— Мудренное дело! Как кончишь — пойди на кухню; там тебя баба спрашивает.
— Баба? Скажи, что теперь не до молебнов. Ежели покойничек доспеет, так пусть на погребке полежит. Небось не убежит. Не разорваться же. Крестины? Я на крестины поеду, а анафемы ждать будут? Нет, это не дело. Позови-ка бабу сюда. Тебе чего? А? Крестить? Соборовать?

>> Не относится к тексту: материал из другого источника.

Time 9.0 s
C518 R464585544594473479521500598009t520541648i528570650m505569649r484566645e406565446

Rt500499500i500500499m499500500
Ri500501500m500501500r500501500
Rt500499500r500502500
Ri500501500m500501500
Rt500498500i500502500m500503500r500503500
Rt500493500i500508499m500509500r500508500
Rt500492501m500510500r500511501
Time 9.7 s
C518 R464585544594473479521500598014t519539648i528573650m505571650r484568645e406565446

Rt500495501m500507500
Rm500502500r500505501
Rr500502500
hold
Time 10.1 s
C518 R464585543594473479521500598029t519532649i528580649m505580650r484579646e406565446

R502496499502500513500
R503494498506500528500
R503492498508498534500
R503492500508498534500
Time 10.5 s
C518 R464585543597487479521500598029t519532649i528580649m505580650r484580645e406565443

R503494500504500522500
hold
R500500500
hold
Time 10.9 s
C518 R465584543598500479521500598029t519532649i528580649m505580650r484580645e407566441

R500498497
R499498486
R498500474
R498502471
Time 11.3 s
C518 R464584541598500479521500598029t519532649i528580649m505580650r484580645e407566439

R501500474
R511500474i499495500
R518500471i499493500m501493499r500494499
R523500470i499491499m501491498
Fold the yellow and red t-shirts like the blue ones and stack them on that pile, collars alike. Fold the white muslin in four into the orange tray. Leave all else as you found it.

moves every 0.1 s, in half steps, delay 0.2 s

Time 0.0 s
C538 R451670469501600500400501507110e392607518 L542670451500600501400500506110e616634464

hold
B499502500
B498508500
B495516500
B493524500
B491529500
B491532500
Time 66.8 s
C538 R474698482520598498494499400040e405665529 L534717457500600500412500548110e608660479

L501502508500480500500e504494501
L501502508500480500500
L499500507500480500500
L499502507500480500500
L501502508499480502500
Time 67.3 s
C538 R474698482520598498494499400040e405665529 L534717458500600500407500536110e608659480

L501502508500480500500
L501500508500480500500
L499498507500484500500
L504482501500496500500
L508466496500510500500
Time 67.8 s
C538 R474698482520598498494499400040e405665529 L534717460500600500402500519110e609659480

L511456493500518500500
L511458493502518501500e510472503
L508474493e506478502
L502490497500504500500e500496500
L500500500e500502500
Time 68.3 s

— Батюшка, — кланялась баба, — яви таку божеску милость! Хушь немножечко! Хушь один разок. Светильник ты наш! Хушь шепотком в полчаса!
— Да ты насчет чего?
— Да насчет этой самой… насчет анафемы! Уж такая ли она анафема, что и произнесть нельзя! Уж эдакой анафемы и свет не производил! У кого хочешь спроси. Наш волостной писарь тоже человек, а уж и тот говорит, что ежели она…
— Да кто анафема-то?
— Да свекровушка моя! Вся деревня знает. Кого хошь спроси! Уж эдакой анафемы… Прослышаны мы, что теперь можно в церкви, ну и порешили промеж себя. Ан, думаю, пойду к отцу дьякону, поклонюсь ему курицей. Потому, так ее сколько ни гвозди, она и ухом не поведет. А ежели церковным порядком—это дело крепкое!
Дьякон задумался.
— Нет, тетка, это дело неподходящее.
— Уж верь, батюшка, совести! Уж ежели это не анафема, так уж и не знаю.